Periodontitis is one of the most prevalent inflammatory diseases, characterized by gingival inflammation and alveolar bone loss. MicroRNAs (MiRNAs) are important regulators of inflammation and involved in periodontitis pathogenesis. In this work, we studied the roles of microRNA-21 (miR-21) in periodontitis. MiR-21 is up-regulated in both periodontitis patients and the mice that induced with periodontitis. We tested the roles of miR-21 in the macrophages challenged by periodontitis pathogen Porphyromonas gingivalis (P. gingivalis) lipopolysaccharide (LPS). MiR-21 expression is up-regulated in P. gingivalis LPS-stimulated macrophages. MiR-21 mimic inhibits the pro-inflammatory cytokine production by macrophages, while miR-21 deficiency elevates the production of pro-inflammatory cytokines. Moreover, absence of miR-21 promotes activation of nuclear factor-κB (NF-κB) in P. gingivalis LPS- stimulated cells. In a murine periodontitis model, ligation induced exacerbated gingival inflammation and alveolar bone loss in miR-21 deficient mice than their wild-type littermates. These results demonstrated the anti-inflammatory function of miR-21 in vitro and in vivo, indicating miR-21 could be an interventional target for the control of periodontitis.
Pregnancy is a special period marked with complicated changes in various immune responses. Although pregnant women are prone to developing gingival inflammation, its immunological mechanism remains to be clarified. In a modified ligature-induced periodontal disease murine model, pregnant mice developed more severe alveolar bone loss. Using this model, we investigated the Treg responses during exacerbated periodontal disease in pregnant mice. We tested Tregassociated molecules in gingival tissues by quantitative real-time PCR and found decreased gingival expression of Foxp3, TGFβ, CTLA-4, and CD28 in pregnant mice after periodontal disease induction. We further confirmed that lower number of Treg cells were present in the cervical lymph nodes of pregnant periodontitis mice. Treg cells from the cervical lymph nodes of ligated pregnant mice and non-pregnant mice were tested for their suppressive function in vitro. We manifested that Treg suppressive function was also down-regulated in the pregnant mice. Additionally, we demonstrated that more inflammatory Th17 cells were present in the cervical lymph nodes of ligated pregnant mice. Therefore, impaired Treg development and function, together with upregulated Th17 response, may contribute to the exacerbated periodontal disease during pregnancy.
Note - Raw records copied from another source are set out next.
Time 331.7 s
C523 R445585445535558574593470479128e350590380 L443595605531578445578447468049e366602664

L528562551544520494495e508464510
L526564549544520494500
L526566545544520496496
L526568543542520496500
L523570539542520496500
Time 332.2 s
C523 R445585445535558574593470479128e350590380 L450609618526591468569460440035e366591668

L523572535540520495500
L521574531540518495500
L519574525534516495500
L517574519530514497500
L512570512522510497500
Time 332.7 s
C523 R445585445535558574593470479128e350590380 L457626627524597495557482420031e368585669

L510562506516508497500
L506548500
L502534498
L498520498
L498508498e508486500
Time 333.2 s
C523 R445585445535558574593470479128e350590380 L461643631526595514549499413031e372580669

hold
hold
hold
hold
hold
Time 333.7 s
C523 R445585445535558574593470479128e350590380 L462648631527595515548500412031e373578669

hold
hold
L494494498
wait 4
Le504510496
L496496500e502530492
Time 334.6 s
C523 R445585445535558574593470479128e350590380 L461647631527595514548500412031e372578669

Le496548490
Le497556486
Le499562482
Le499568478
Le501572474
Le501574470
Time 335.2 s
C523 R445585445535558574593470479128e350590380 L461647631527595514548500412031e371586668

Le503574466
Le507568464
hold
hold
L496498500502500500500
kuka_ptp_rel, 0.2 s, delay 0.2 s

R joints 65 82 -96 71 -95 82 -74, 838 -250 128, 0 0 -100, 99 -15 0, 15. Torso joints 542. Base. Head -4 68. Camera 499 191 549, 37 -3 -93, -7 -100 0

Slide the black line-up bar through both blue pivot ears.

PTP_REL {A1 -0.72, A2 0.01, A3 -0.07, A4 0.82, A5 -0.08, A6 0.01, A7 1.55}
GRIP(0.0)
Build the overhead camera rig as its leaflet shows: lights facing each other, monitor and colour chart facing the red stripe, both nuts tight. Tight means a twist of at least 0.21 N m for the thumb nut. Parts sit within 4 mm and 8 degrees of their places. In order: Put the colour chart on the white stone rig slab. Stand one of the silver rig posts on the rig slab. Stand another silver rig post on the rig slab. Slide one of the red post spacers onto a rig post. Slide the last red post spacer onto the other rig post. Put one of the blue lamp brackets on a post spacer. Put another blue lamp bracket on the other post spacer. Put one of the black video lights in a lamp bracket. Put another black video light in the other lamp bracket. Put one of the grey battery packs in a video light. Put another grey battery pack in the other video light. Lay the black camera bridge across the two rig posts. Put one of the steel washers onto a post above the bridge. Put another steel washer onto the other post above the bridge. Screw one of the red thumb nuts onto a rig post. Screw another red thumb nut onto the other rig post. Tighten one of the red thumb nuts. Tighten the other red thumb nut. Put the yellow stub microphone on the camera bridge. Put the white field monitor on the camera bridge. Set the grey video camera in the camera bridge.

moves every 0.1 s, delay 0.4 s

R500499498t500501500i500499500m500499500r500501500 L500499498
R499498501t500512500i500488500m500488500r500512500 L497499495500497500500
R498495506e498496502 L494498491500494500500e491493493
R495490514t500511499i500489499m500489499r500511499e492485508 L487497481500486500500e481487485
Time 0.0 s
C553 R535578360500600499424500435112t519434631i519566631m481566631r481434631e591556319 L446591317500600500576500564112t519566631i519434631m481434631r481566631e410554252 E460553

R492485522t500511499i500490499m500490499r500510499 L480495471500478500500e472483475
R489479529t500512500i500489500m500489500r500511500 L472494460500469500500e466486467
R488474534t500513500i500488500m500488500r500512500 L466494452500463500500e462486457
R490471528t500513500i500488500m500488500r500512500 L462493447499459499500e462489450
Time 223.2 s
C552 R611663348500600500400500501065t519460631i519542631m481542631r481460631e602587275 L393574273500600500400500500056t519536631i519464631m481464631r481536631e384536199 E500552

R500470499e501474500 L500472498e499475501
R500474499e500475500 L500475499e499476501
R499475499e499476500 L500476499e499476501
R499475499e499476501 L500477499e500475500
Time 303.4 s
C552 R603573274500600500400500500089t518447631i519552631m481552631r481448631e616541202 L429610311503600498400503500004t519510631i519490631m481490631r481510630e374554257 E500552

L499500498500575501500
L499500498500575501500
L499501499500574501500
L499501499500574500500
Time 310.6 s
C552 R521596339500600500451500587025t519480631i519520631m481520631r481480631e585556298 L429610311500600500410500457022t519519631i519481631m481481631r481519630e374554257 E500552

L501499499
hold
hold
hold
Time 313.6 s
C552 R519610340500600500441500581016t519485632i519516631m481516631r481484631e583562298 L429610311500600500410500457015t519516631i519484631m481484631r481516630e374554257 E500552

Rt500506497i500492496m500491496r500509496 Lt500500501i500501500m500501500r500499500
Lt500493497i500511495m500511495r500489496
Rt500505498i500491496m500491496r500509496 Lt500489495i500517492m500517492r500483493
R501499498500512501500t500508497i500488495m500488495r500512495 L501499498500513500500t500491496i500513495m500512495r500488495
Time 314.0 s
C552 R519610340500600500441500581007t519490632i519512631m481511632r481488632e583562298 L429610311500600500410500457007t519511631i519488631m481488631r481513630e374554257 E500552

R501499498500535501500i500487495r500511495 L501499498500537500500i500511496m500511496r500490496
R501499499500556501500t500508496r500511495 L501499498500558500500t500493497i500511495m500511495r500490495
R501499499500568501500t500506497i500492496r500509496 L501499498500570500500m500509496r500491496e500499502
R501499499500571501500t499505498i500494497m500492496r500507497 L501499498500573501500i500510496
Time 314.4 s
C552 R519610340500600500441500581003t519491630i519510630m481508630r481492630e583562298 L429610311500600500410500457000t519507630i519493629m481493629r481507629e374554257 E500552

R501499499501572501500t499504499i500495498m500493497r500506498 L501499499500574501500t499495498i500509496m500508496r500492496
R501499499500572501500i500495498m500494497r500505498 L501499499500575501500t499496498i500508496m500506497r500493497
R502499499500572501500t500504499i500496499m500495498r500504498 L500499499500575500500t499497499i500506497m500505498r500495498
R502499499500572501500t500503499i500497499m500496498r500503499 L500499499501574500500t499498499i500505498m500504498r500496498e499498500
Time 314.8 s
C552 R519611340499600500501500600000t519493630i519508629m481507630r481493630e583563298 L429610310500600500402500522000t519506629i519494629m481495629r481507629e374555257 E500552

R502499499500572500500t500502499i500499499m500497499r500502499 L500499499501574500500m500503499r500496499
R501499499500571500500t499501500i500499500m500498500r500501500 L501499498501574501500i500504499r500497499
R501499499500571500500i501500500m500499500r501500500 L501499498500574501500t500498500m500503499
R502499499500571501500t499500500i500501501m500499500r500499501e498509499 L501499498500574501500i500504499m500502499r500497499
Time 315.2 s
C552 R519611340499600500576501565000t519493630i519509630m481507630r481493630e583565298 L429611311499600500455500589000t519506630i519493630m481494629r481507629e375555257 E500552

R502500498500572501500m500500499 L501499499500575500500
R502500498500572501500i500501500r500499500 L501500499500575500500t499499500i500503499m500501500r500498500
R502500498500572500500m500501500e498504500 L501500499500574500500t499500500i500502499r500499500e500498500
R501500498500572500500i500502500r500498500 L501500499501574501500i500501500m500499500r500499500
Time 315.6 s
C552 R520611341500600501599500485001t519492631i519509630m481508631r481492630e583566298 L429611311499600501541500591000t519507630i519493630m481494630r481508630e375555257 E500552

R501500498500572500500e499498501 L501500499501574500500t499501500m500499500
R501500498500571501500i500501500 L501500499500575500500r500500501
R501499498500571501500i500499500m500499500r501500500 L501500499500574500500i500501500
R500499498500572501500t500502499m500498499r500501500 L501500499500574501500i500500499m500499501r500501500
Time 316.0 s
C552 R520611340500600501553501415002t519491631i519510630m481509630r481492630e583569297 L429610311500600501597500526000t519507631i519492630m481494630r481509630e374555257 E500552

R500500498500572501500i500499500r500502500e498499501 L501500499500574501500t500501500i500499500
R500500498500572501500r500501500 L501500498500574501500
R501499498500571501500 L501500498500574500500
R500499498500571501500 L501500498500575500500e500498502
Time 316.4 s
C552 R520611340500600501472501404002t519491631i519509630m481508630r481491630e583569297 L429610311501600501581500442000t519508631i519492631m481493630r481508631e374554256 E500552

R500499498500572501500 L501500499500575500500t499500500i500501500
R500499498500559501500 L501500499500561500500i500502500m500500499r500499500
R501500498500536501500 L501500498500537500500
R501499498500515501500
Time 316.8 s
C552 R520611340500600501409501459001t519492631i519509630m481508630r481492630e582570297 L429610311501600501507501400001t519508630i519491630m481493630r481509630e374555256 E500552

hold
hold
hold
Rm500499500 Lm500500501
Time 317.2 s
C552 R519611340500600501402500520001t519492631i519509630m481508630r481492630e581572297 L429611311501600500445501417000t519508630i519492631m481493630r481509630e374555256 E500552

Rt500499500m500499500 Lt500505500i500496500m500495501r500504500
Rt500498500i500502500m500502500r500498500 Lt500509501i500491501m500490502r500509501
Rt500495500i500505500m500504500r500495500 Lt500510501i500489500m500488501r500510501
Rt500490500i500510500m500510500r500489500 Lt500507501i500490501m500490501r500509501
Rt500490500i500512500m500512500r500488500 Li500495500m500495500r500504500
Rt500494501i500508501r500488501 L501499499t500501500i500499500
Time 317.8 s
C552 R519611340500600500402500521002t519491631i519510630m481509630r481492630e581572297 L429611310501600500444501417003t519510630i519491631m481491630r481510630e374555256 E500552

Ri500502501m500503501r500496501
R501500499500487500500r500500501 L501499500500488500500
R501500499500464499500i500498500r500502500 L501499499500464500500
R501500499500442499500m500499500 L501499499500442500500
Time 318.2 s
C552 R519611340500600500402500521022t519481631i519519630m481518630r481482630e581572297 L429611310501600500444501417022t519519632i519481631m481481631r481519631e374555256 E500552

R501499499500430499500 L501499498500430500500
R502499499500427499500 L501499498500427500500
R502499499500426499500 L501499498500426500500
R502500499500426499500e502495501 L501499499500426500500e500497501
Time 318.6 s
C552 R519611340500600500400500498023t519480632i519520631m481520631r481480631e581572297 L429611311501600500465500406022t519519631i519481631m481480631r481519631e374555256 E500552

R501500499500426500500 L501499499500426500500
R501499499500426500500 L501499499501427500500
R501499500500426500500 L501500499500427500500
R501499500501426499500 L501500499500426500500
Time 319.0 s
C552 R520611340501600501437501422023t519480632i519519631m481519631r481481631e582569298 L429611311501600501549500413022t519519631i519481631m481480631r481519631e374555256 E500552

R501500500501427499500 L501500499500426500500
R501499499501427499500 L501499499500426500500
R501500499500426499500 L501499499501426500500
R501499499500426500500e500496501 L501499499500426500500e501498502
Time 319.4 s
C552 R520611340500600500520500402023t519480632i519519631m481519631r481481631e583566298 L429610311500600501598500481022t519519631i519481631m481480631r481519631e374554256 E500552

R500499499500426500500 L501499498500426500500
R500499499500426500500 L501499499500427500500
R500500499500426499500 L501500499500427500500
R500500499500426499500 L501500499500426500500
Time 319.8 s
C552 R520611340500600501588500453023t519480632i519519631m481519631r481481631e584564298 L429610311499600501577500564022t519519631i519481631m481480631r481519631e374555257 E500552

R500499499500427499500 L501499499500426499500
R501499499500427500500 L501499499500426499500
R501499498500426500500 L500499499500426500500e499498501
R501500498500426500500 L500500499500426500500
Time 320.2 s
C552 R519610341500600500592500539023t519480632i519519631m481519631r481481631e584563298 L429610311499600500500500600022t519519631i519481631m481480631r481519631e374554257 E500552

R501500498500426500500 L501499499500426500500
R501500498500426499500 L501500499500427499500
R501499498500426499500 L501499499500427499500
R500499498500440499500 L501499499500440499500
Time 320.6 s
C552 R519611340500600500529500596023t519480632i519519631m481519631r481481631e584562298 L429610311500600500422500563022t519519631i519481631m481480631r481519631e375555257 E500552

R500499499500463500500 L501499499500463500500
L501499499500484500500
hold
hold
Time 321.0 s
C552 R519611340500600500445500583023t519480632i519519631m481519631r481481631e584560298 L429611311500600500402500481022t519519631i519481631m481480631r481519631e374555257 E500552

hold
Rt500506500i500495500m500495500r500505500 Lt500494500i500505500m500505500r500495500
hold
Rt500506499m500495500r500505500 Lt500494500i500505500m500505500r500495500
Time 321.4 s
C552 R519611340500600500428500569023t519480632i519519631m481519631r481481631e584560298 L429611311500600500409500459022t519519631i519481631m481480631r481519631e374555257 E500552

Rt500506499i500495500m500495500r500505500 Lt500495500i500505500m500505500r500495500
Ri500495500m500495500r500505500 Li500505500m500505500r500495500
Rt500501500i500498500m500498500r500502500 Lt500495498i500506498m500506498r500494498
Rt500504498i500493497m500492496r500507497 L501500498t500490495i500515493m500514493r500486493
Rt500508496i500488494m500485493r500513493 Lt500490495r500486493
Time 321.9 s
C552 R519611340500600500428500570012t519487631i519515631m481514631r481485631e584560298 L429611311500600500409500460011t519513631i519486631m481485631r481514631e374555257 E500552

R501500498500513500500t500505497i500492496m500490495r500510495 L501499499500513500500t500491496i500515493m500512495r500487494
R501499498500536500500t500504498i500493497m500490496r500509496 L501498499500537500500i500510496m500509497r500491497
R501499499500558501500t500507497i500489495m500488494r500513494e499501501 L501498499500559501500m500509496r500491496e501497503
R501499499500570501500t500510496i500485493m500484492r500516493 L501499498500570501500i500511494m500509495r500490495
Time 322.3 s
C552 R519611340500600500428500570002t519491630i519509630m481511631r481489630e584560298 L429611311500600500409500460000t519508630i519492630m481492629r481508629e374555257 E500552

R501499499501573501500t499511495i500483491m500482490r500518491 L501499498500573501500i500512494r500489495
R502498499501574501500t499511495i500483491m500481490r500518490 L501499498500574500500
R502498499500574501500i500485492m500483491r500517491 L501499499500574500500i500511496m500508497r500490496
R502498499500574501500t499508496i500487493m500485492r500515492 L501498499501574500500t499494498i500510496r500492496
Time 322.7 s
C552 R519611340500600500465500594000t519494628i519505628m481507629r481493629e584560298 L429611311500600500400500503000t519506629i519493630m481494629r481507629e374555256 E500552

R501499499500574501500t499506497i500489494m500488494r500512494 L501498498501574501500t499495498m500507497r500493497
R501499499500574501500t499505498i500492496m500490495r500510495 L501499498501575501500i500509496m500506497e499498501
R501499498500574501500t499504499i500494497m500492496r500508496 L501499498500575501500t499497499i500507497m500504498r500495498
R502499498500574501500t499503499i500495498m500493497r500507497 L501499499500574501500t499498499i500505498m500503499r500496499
I am extremely grateful to my mentor Dr. Shuang Liang for giving me this wonderful research opportunity, having been a constant support and guidance throughout the duration of my master's program. I would like to thank my thesis committee members, Dr. David Scott and Dr. Lisa Sandell for their continued guidance and encouragement. I would like to thank my lab team, especially Dr. Wei Zhou and Jian Xin Zhu for always being around if I needed any help or assistance during my research procedures. I would also like to acknowledge Satya, Aislinn, Dr. Li and Dr. Xingyu Duan. Lastly, thank you to the rest of my family members, brother Sujoy and friends.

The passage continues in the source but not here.